New approach to cancer care

Cancer specialists have called for personalised and evidence-based treatments for the various forms of the disease rather than a generic approach. Oncologists from 15 countries at a conference in New Delhi last week noted that rates of incidence of different cancers varied among countries and populations. Personalisation could allow cancer treatments to be less aggressive and need to be more precise, they said.

According to news reports, Nancy Lee of the Memorial Sloan Kettering Cancer Center in New York pointed out that head-neck cancer is more common in India than in the US where there is greater lung cancer and other cancer incidence. The annual incidence of head and neck cancers worldwide is more than 550,000 cases, while in India, out of the 11 lakh incidences a year of cancer overall, between 2.5 lakh and 3 lakh cases are of head and neck cancer.

Trials that Lee’s team, has conducted have shown that tumour mutations were also different in different cases, which again points towards the need for personalized treatments.

Professor of head-neck surgery and otorhinolaryngology at the AIIMS and the organising chairman of the conference, Alok Thakar, detailed a change in stratety in cancer treatment in which a tumour board assesses how a patient is to be treated based on multi-disciplinary planning. Thakar also stressed that it was important to improve quality of life of the patient along with ensuring his or her survival. He said that it is essential for cancer treatment to work like a team sport in which radiation, medical and surgical oncologists work together.

Cheaper insulin, hepatitis B injections?

Researchers at the Institute of Microbial Technology in Chandigarh have developed technology to produce protein-based medicines like insulin, the clot buster streptokinase and the hepatitis B vaccine. The work that has been the first of its kind in India is expected to bring the cost of these medicines by three or four times.


India is largely dependent on imported and patented technology for these three medical products among others But India has the second largest burden of diabetes and hepatitis patients in the world after China. India has 66 million diabetics and 40 million hepatitis B patients.

The researchers worked on finding a new expression vector for the protein-based medicine to replace the vector in use which is patented and so adds to the cost of the vaccine. The present cost of hepatitis B vaccine in India ranges between Rs 45 at the Serum Institute and Rs 250 per paediatric dose of 10 microgram in 0.5ml, the Times of India reported. The cost of adult dose of 20 microgram is nearly double. For insulin, the price varies from Rs 140 to Rs 325 per injection.

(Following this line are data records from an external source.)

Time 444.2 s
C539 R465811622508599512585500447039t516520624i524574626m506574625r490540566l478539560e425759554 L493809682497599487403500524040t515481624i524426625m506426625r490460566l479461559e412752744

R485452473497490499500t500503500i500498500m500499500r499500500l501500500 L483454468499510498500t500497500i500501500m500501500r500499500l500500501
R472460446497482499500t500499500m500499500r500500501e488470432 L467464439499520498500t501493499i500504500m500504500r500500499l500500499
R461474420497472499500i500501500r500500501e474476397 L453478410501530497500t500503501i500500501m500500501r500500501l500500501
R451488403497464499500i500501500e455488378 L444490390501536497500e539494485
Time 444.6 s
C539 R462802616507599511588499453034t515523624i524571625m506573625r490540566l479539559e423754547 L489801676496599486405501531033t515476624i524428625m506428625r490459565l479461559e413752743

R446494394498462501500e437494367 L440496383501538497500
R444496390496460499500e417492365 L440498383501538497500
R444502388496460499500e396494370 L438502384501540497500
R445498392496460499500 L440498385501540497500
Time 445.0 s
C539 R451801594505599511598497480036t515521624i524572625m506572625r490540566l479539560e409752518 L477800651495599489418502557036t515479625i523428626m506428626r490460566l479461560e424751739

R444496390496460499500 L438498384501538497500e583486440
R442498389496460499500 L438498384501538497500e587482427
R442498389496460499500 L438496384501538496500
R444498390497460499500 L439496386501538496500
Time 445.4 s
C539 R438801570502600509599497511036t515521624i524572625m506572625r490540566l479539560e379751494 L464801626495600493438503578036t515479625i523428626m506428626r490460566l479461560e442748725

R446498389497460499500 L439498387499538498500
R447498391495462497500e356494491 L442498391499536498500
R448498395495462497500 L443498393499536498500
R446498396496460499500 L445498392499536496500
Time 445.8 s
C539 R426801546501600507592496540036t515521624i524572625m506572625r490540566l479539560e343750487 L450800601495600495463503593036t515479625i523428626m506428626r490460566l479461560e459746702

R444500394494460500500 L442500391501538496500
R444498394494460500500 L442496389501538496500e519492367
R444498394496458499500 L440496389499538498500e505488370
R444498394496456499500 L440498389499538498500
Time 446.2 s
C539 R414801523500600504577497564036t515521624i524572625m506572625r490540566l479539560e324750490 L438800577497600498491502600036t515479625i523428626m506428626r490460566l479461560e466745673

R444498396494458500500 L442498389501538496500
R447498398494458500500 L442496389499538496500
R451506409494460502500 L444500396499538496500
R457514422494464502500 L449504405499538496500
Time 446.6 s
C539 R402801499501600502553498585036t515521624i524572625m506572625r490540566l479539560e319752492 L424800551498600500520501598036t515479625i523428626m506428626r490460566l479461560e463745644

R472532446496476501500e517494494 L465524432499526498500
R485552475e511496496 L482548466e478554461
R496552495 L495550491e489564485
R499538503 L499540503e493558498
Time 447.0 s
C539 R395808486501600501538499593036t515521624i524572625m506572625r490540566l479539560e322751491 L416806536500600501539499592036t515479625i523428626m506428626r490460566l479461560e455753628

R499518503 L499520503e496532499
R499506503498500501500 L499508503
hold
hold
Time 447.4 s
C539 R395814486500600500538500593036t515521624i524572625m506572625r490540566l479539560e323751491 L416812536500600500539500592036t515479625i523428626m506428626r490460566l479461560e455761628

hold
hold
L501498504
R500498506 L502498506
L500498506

Institute of Microbial Technology team says that their technology, once scaled up can bring the cost of the hepatitis B vaccine to around Re 1 per dose, while the lowest production cost reported for the existing vaccine is Rs 4 per dose.

WHO recommends sugar taxes

On October 11 the World Health Organisation recommended that countries tax sugary drinks to counter an overwhelming global addiction to them leading to epidemics of obesity and diabetes, to say nothing of tooth decay. In its report “Fiscal policies for Diet and Prevention of Noncommunicable Diseases, the WHO said that a 20% increase in the retail price of sugary drinks would result in proportional reductions in their consumption.

The director of WHO’s Department of Nutrition for Health and Development Dr. Francesco Branca said that nutritionally, people don’t need any sugar in their diet and that sugar intake must be kept below 10% of a person’s total energy needs. Another cut by 5% would result in additional health benefits, said Branca.

In India the health ministry has been contemplating the regulation of advertising, and increasing the tax on both junk food and sweetened beverages, according to media reports. Speaking to The Hindu, the chairman of the National Diabetes, Obesity and Cholesterol Foundation, Anoop Misra, said WHO’s recommendation could not have come at a better time and is particularly suited to India where sweet and sugar intake is high.